Update: Oh, who cares, it's Stupy, nothing he says is significant. He's just sore that I kicked his ass last week. Again. Nothing any of the Eschatots say is significant. There are more people listening to the crappy AM station out of the tiny town next to mine that no one listens to right now than read what Stupy says in a given week.
Answer To Two Hate-Notes In One
The alleged morality of the atheist, alleged, left is rather hilarious. From reading around the lefty blogs and mags and webloids I think it's fairly clear that among the most serious of all sins for them is one I'm constantly accused of, of dissing or denying "science". And, in my direct experience, one of the most serious of all sins is accusing the sacred idol of atheism, Charles Darwin of having said what he undeniably and unambiguously said as scientific fact - though even ol' Chuck observed the niceties of using the language of theory even as he obviously intended his reader to take what he said as fact. And it was taken as fact to horrifically violent and oppressive results in history.
The fact is that nothing enrages the moral sensibilities of atheists so much as pointing out what Darwin said what he said, unambiguously, and that the confirmation of what he said is knowable because his most sophisticated followers among his direct scientific colleagues and the next two generations of scientists knew he said the very things that today's post-WWII, revisionist Darwin cult are enraged to have pointed out about him.
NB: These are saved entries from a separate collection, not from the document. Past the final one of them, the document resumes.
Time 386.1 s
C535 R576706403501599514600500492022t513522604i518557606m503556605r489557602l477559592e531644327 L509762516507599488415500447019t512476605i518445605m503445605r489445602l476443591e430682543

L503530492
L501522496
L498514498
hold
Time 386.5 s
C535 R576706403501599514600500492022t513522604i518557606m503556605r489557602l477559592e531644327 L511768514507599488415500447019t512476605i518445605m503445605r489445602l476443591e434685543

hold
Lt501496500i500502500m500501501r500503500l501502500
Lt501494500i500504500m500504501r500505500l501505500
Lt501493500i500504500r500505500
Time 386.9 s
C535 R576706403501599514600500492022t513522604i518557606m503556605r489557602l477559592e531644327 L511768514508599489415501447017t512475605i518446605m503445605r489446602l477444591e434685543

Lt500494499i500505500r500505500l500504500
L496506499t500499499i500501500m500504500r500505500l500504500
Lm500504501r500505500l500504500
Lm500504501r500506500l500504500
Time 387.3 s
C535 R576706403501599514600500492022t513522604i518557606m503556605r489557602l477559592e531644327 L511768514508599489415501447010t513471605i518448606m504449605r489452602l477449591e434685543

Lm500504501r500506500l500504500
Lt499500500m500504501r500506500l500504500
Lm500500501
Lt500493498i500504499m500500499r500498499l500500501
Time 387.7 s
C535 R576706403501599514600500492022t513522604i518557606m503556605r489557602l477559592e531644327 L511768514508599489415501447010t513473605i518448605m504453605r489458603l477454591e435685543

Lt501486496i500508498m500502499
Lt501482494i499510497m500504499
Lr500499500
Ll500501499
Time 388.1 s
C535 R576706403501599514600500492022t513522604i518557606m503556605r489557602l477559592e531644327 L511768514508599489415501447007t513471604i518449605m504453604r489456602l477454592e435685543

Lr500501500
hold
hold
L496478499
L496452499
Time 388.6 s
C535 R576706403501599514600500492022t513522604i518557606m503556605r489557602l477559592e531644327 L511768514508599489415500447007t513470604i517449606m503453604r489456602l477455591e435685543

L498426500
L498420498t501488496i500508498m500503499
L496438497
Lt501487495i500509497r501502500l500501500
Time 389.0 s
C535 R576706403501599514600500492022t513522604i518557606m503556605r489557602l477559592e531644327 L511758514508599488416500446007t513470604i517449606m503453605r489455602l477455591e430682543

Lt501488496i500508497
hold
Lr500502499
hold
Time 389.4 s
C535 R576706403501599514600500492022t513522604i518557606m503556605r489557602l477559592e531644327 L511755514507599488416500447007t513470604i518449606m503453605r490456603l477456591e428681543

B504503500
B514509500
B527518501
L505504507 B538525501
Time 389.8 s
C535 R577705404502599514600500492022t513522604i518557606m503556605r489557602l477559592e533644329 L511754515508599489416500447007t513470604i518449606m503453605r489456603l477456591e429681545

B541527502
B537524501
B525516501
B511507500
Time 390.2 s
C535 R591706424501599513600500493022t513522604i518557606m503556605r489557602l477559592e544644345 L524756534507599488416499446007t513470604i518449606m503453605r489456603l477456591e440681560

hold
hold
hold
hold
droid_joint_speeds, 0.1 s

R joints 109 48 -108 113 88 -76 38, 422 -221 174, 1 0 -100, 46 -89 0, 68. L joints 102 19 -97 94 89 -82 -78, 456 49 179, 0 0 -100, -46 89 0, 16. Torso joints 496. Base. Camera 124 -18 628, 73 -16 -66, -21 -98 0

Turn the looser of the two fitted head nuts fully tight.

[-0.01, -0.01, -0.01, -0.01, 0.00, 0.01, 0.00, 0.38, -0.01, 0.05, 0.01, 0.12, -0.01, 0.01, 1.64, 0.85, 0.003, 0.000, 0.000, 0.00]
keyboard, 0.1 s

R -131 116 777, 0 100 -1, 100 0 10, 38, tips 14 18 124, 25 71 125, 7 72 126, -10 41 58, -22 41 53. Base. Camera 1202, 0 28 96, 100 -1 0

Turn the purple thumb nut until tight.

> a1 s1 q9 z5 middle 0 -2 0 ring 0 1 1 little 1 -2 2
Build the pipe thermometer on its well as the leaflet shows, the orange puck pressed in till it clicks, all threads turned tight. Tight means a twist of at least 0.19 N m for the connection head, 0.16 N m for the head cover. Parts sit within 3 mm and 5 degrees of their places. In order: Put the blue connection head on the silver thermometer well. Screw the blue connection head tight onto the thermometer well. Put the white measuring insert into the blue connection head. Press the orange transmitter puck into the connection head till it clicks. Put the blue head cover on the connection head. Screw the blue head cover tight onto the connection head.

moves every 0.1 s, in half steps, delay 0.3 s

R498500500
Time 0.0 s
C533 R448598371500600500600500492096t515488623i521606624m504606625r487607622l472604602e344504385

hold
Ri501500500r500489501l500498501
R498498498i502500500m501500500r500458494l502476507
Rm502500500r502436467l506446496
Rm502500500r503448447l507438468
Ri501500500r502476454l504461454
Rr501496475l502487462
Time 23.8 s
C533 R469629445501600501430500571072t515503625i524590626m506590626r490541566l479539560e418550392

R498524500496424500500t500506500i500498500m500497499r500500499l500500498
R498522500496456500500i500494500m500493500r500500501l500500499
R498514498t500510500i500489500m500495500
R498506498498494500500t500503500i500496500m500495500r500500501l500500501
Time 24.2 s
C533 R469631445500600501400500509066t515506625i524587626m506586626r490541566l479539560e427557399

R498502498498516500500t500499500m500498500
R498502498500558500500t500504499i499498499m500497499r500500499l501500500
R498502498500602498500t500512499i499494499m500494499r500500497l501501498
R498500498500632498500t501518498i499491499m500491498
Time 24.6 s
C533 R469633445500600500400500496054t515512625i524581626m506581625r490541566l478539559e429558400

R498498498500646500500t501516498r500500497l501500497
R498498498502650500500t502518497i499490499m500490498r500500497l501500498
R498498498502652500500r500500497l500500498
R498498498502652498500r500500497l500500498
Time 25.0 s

The "science" based moral propriety of these jokers is far more a matter of popular-cultural in-crowd conformity than a matter of intellectual integrity. It has absolutely nothing to do with science or the status of well-founded science. When desired, even science which has achieved near absolute fact can be denied when it violates their social, cultural habit-based thinking. It's also been my experience that there is absolutely nothing that can mess with their sense of moral uprightness like mentioning that sexual promiscuity is scientifically established to be among the common practices mot dangerous to your health and life. The Center for Disease Control invariably lists sexual promiscuity and having sex with anonymous strangers as one of the highest risk factors in just about every one of their advisories on sexually transmitted diseases. That is something I think about this time every year as it was in early summer that the first of my friends who died of AIDS died. That is something that is, apparently, not to be considered to be a significant matter when considering the morality of popular media that promotes both promiscuity and casual sex among people who don't know each other. And, heaven help even the gay man who saw dozens of his friends die of its consequences who mentions that, among sexual practices, anal sex is about the riskiest sexual practice there is for spreading HIV and other sexually transmitted pathogens.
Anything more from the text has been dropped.